The behavior of LLMs in hiring decisions: Systemic biases in candidate selection
Observed biases in LLM hiring experiments
- Commenters focus on two main findings from the article:
- A consistent preference for female candidates when CV quality is controlled and genders are swapped.
- A strong positional bias toward the candidate listed first in the prompt.
- Several note that these are statistically robust results (tens of thousands of trials), not random variation.
- Grok and other major models reportedly show similar patterns; DeepSeek V3 is mentioned as somewhat less biased in the tests.
Debate on causes of gender bias
- One camp argues the models may be reflecting real-world hiring trends (e.g., efforts to rebalance male-heavy fields), or underlying “left-leaning” cultural norms baked into text data.
- Others think the effect is more likely from post-training alignment/RLHF, which aggressively avoids discrimination and may overcorrect toward favoring women and pronoun-displaying candidates.
- There’s extended back-and-forth over empirical studies of gender bias in academia, with participants citing conflicting papers and pointing out publication bias and narrative-driven citation patterns.
Positional / context biases
- The first-candidate preference is widely seen as the most alarming technical flaw: it suggests LLMs don’t evenly weight context and can base “decisions” on trivial ordering.
- People link this to known “lost in the middle” issues and warn that RAG and classification systems may be quietly influenced by such artifacts.

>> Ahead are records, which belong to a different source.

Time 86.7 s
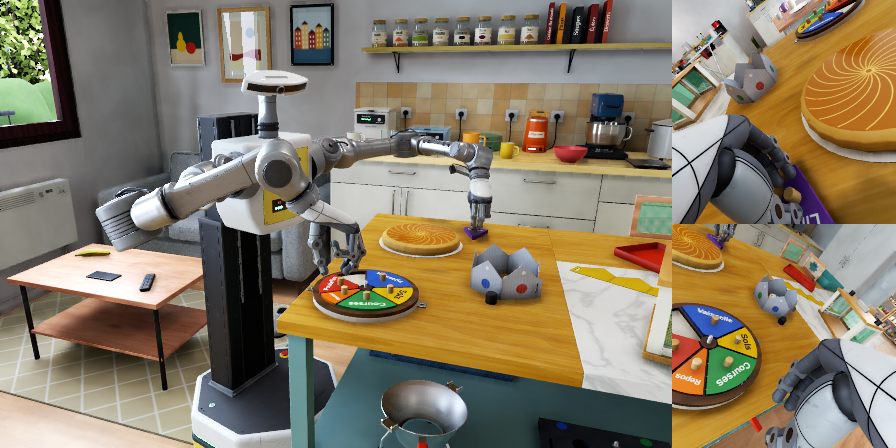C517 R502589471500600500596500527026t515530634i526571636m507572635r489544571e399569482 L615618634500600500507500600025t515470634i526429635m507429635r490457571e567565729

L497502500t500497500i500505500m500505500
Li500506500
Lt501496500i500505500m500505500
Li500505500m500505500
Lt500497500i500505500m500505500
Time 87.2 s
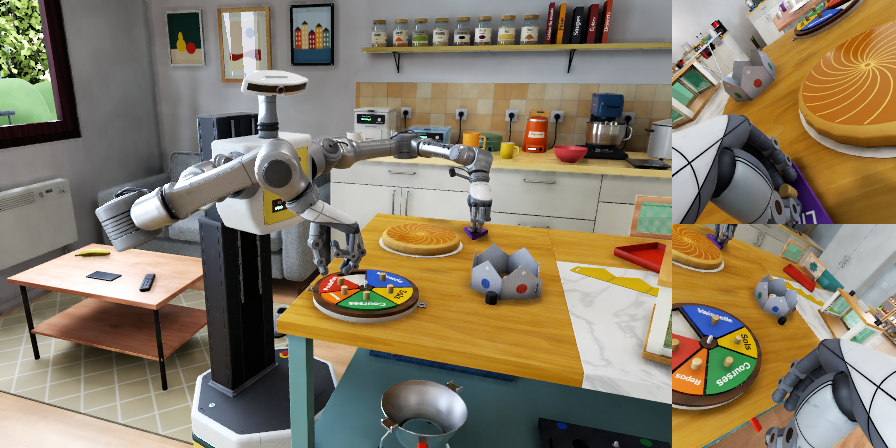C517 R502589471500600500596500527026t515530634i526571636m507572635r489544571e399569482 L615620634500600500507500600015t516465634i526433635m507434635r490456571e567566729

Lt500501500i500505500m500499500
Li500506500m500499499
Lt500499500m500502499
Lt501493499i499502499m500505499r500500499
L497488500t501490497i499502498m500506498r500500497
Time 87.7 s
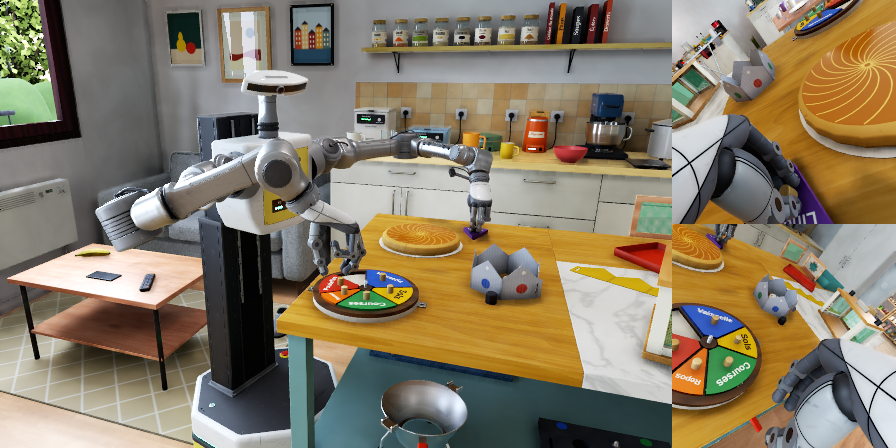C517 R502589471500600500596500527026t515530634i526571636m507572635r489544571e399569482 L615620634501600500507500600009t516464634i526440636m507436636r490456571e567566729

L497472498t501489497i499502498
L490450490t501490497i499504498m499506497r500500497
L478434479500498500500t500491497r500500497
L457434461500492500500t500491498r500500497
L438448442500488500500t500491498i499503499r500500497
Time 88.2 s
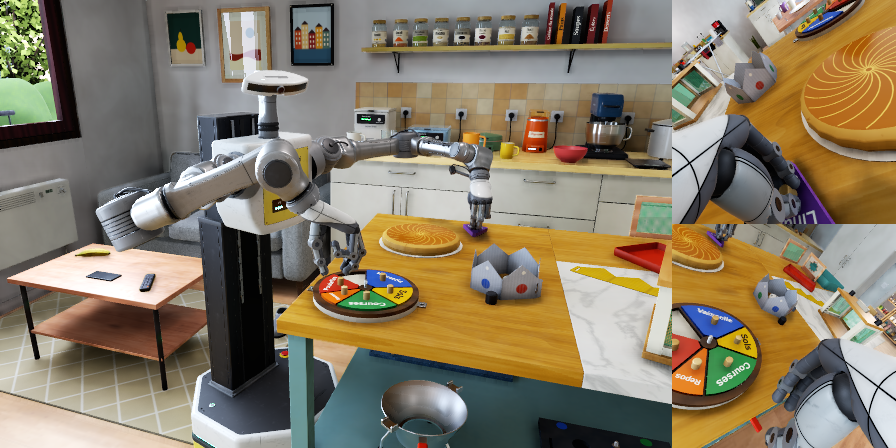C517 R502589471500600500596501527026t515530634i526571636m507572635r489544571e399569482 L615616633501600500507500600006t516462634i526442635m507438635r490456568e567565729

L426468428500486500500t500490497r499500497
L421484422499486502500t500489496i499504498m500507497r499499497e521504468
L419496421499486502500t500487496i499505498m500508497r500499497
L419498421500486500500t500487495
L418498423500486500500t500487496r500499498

- Some propose simple mitigations (randomizing order, multiple runs, blind prompts), but note most real HR users won’t do this.
Suitability of LLMs for hiring
- Many argue LLMs should not be used to make hiring decisions at all, only to summarize CVs, translate jargon, or generate pro/con notes for human reviewers.

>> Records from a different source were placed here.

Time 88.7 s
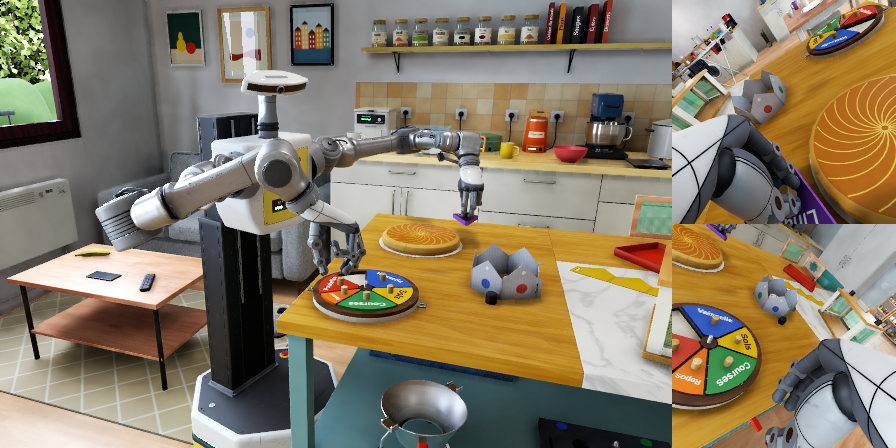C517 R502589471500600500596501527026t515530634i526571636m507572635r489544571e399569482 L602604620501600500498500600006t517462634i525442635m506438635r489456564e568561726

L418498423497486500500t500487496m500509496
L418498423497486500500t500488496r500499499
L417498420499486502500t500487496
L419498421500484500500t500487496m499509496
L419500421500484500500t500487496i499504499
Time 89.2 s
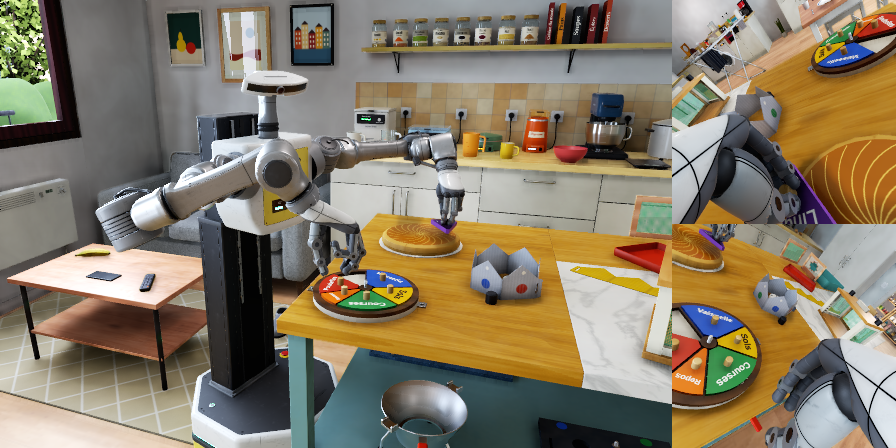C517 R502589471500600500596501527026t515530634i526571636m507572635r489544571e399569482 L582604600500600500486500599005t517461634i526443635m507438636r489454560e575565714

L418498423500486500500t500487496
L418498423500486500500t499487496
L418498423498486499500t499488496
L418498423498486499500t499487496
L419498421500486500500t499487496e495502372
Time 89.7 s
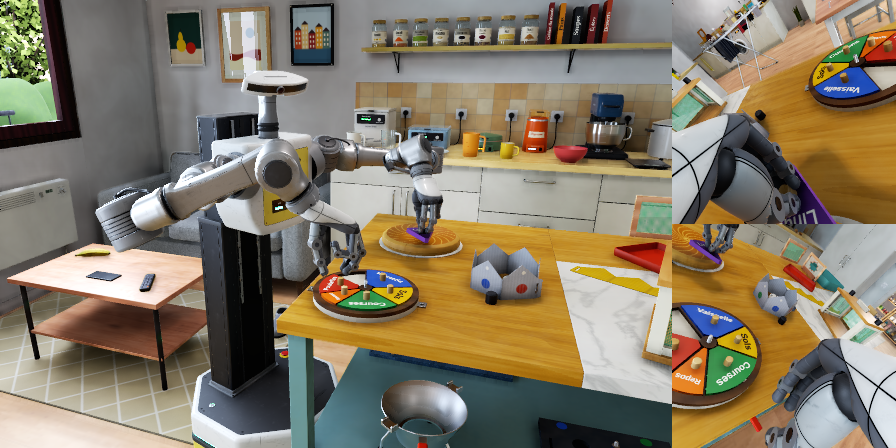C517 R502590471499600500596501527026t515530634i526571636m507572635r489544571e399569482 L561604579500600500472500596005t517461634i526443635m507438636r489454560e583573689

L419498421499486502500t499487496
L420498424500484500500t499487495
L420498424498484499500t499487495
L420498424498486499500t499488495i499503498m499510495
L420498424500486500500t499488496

- Others emphasize that LLM outputs are articulate but not grounded reasoning, and numeric scores/probabilities from them are especially untrustworthy.
- There’s concern that companies may use biased AI as a “liability shield” for discriminatory outcomes.

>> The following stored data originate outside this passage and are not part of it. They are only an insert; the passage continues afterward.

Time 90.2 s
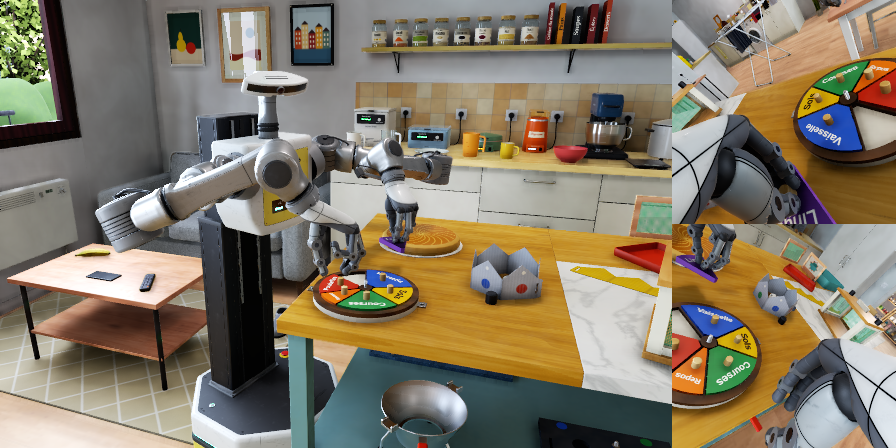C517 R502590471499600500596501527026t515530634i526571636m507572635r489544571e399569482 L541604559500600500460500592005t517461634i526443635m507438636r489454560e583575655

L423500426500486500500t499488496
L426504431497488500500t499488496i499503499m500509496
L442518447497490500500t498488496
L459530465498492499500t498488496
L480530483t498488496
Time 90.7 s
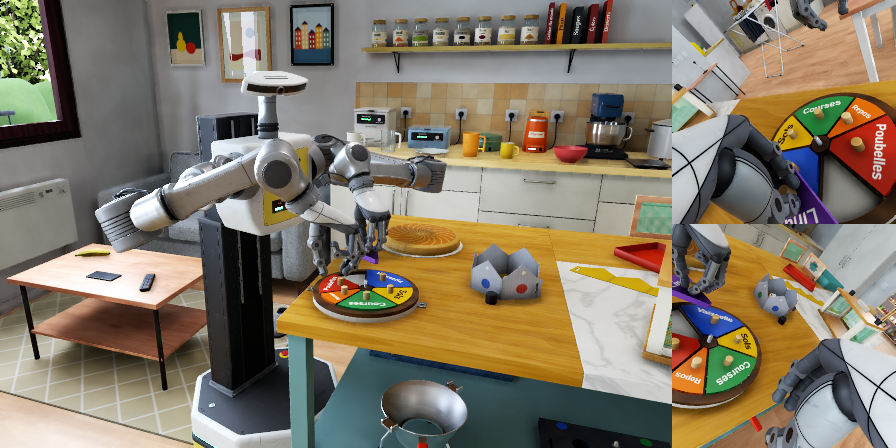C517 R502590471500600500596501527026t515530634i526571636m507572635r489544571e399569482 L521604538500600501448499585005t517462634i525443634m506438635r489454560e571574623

Training data, politics, and gaming the system
- Multiple comments discuss systemic leftward bias due to overrepresentation of certain professions and platforms in training data, then further amplified by alignment.
- Some suggest synthetic data and filtering might reduce extremes, but worry self-generated data could reinforce existing bias.
- Recruiters report that LLMs tend to favor LLM-written “optimized” resumes, and people speculate about adversarial tricks (invisible text in PDFs) to manipulate AI screening.